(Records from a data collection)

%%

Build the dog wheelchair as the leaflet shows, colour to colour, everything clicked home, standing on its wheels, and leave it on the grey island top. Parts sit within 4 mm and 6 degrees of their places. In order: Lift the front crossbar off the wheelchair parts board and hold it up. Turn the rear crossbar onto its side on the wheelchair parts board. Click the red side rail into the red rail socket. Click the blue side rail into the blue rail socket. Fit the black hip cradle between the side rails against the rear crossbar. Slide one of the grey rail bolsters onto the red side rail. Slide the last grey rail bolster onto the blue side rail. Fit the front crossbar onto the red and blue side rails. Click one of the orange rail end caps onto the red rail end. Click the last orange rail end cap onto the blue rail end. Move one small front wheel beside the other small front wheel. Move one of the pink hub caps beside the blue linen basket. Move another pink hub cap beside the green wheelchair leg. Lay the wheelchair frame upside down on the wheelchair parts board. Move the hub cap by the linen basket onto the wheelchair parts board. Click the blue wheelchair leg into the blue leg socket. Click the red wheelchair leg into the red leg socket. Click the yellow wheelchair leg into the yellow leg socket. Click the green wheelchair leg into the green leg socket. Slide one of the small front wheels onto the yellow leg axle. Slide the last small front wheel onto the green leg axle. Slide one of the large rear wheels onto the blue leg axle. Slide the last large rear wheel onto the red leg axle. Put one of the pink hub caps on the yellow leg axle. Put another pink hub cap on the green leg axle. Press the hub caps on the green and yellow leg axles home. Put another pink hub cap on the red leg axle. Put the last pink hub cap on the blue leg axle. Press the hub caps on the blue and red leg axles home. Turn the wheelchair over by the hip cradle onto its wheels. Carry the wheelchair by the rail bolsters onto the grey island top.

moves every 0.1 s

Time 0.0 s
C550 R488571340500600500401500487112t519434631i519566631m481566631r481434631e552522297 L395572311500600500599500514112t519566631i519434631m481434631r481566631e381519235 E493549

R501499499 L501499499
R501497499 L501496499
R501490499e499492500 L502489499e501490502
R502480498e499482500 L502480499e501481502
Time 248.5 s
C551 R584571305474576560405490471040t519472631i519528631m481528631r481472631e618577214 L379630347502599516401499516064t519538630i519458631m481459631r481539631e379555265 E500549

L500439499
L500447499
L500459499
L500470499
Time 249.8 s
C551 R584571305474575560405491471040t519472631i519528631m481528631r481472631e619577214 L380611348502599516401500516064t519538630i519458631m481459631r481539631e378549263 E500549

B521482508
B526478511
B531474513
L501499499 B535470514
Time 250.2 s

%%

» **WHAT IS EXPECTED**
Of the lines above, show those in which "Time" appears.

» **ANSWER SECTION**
Time 0.0 s
Time 248.5 s
Time 249.8 s
Time 250.2 s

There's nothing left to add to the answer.